Fast directory scanning
In this post, I present two approaches to directory scanning, one serial and one parallel. Both approaches return a collection of all files and directories contained by a given directory, including the contents (recursively) of each sub-directory thereof. For example, scanning the following directory tree:
…/dir/
…/dir/picture0.jpg
…/dir/picture1.jpg
…/dir/vacation-pictures/
…dir/vacation-pictures/grand-canyon1.jpg
returns a collection containing four entries, viz. …/dir/picture0.jpg, …/dir/picture1.jpg, …/dir/vacation-pictures/ and …/dir/vacation-pictures/grand-canyon1.jpg.
Serial Scanning
In serial scanning, a recursive method lists all files in a given directory, adds these to a list, and, if the file being added is a directory, invokes itself: The SerialDirScanner class, shown below, performs this task:
public class SerialDirScanner {
private final ConcurrentMap<File, Boolean> files = new ConcurrentHashMap<File, Boolean>();
public SerialDirScanner() {
super();
}
public Set<File> scan(File dir) throws InterruptedException,
ExecutionException {
scan0(dir);
return files.keySet();
}
private void scan0(File dir) {
for (final File file : dir.listFiles()) {
files.putIfAbsent(file, Boolean.TRUE);
if (file.isDirectory()) {
scan0(file);
}
}
}
public static Set<File> listAllContentsUnder(File dir)
throws InterruptedException, ExecutionException {
SerialDirScanner scanner = new SerialDirScanner();
return scanner.scan(dir);
}
}
The “scan” method invokes the recursive “scan0” method, which does the real work of scanning directories. That method fills up a concurrent map with files and directories as it works. Finally, the “scan” method returns all keys of the concurrent map.
Parallel scanning
Looking at the “scan0” method of the serial scanner shown above, many opportunities for parallelization become apparent. For example, the listing of different sibling directories (that is, directories that both have the same parent) can proceed in parallel, as can the listing of directories that are unrelated to each other (that is, one directory is not an ancestor of the other). The “DirScan” class shown below performs parallel scanning:
public class DirScanner {
private final ConcurrentMap<File, Boolean> files = new ConcurrentHashMap<File, Boolean>();
private final ExecutorService executor;
private final Semaphore sem = new Semaphore(1);
private final AtomicInteger count = new AtomicInteger();
public DirScanner(int threads) {
super();
executor = Executors.newFixedThreadPool(threads);
}
public Set<File> scan(File dir) throws InterruptedException,
ExecutionException {
sem.acquire();
scan0(dir);
sem.acquire();
return files.keySet();
}
private void scan0(File dir) {
for (final File file : dir.listFiles()) {
files.putIfAbsent(file, Boolean.TRUE);
if (file.isDirectory()) {
count.incrementAndGet();
executor.submit(new Runnable() {
public void run() {
DirScanner.this.scan0(file);
}
});
}
}
if (count.decrementAndGet() < 0) {
sem.release();
}
}
public void close(){
executor.shutdown();
}
public static Set<File> listAllContentsUnder(File dir, int threads)

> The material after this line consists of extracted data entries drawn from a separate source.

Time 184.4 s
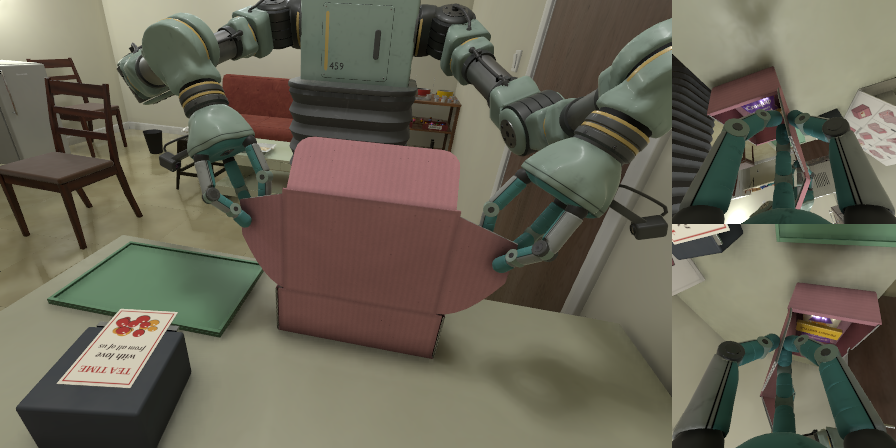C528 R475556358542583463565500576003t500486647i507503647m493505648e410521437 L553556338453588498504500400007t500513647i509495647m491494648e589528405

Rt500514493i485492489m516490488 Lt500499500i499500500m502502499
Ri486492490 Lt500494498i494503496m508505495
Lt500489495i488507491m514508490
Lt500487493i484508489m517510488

throws InterruptedException, ExecutionException {
DirScanner scanner = new DirScanner(threads);
return scanner.scan(dir);
}
}
In common with the “SerialDirScanner” class, the “DirScanner” class has a public method named “scan” that takes a directory as an argument and returns a Set of File objects. The “scan” method acquires a semaphore of count 1, calls the “scan0” method, and waits to re-acquire the same semaphore. The “scan0” method performs the actual work of scanning directory contents. The “DirScanner” class contains an ExecutorService object named “executor” that is used to schedule scanning tasks.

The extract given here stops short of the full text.